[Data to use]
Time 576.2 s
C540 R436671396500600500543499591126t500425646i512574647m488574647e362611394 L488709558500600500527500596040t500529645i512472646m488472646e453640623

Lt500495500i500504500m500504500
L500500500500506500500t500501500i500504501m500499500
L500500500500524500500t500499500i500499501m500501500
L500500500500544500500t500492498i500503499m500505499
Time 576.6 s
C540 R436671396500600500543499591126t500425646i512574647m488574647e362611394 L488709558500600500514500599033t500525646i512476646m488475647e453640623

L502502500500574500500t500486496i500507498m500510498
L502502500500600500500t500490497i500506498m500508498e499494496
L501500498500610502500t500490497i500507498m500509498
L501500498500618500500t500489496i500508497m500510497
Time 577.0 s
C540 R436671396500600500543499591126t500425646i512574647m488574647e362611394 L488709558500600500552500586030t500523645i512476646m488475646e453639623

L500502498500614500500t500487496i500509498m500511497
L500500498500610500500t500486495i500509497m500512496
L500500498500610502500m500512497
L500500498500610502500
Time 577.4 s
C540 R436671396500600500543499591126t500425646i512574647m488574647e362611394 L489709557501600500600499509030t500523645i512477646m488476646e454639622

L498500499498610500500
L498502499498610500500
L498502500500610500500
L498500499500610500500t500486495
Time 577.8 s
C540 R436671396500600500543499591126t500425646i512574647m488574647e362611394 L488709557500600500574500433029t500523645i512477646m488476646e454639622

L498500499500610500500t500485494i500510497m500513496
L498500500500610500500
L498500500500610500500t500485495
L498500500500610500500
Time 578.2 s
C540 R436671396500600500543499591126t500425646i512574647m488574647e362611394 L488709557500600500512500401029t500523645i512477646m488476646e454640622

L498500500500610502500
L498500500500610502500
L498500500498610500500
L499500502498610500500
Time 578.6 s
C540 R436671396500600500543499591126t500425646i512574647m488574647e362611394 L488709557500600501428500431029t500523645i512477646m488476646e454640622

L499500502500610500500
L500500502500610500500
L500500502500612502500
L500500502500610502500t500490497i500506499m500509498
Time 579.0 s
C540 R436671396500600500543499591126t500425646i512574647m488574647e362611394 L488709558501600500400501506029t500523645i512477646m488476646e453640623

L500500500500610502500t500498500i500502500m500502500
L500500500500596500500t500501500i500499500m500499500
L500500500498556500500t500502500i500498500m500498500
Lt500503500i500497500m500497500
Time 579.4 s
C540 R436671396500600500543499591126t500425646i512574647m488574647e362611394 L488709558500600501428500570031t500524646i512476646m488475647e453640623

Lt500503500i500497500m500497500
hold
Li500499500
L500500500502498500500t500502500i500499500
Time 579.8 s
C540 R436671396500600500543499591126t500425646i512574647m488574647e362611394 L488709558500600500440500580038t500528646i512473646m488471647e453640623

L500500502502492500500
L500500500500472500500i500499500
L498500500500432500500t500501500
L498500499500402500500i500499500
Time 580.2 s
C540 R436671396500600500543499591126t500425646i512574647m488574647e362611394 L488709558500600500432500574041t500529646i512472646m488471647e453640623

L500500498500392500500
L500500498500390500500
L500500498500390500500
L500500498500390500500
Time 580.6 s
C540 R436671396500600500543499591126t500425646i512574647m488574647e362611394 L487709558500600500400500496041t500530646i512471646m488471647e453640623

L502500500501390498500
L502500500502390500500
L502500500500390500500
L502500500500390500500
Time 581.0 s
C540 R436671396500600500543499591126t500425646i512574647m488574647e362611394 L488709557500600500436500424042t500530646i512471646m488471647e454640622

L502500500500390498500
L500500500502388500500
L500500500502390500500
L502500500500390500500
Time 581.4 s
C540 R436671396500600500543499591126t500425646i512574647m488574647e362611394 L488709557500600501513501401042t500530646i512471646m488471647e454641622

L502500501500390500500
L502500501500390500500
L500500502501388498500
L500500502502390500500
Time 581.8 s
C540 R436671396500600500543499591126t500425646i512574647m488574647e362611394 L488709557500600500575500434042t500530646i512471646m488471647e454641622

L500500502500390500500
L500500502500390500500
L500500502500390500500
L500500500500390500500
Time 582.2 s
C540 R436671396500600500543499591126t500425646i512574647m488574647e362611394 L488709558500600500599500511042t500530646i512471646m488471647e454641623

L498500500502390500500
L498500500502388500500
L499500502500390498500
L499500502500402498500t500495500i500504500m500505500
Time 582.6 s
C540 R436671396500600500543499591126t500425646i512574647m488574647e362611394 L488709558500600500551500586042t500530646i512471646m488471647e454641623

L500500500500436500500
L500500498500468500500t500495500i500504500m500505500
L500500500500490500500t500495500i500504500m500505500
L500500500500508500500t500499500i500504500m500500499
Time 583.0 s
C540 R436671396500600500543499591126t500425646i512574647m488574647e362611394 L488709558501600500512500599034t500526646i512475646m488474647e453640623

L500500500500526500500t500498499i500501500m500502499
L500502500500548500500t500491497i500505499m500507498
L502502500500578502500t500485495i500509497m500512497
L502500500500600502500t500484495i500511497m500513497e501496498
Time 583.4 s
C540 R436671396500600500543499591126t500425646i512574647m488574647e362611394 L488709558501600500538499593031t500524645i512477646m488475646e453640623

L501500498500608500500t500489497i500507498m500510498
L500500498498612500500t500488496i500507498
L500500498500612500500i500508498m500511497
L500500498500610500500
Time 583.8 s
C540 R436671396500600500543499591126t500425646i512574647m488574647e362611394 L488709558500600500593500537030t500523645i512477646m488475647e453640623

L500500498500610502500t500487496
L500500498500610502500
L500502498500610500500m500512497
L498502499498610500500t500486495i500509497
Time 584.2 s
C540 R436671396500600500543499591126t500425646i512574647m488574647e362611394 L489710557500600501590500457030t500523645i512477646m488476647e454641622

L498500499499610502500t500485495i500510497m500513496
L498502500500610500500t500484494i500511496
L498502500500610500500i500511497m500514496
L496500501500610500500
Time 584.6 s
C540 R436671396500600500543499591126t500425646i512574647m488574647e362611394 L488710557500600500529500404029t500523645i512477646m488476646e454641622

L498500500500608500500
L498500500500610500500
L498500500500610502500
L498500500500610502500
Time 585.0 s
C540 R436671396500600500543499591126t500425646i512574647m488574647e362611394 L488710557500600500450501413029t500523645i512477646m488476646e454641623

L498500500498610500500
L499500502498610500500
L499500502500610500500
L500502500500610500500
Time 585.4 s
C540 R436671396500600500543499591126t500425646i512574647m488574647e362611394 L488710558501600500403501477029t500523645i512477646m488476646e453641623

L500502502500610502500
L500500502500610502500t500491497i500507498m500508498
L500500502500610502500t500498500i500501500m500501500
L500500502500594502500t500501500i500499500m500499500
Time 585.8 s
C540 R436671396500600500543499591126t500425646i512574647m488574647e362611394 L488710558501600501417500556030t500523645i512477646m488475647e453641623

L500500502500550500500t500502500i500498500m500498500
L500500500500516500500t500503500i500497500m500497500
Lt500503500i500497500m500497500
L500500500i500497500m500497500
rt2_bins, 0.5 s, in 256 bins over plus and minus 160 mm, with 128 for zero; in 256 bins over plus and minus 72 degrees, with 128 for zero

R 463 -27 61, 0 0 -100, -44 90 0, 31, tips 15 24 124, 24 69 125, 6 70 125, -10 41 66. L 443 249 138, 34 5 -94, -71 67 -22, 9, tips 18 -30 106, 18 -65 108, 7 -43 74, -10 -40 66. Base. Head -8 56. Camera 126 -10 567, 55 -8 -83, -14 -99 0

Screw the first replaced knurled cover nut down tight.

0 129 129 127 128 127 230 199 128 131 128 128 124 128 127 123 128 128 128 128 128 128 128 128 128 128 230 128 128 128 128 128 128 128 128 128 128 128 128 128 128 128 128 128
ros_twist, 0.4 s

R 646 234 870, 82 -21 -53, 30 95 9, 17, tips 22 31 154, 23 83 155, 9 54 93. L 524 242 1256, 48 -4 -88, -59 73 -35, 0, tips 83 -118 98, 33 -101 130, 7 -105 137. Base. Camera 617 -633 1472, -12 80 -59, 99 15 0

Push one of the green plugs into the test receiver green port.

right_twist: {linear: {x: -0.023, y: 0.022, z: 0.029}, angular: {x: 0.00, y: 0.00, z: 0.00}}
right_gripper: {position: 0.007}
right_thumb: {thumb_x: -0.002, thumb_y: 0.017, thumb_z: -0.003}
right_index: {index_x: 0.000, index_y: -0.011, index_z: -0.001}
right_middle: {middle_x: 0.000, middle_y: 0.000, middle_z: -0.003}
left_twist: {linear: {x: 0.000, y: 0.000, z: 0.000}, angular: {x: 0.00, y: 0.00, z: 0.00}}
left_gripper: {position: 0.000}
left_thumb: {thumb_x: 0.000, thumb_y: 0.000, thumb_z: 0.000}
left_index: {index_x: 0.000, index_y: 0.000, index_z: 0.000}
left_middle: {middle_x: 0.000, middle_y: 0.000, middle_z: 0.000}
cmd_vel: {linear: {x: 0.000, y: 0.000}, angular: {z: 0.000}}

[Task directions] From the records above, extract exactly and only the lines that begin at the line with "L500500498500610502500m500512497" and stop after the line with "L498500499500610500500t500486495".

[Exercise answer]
L500500498500610502500m500512497
L500500498500610502500
Time 577.4 s
C540 R436671396500600500543499591126t500425646i512574647m488574647e362611394 L489709557501600500600499509030t500523645i512477646m488476646e454639622

L498500499498610500500
L498502499498610500500
L498502500500610500500
L498500499500610500500t500486495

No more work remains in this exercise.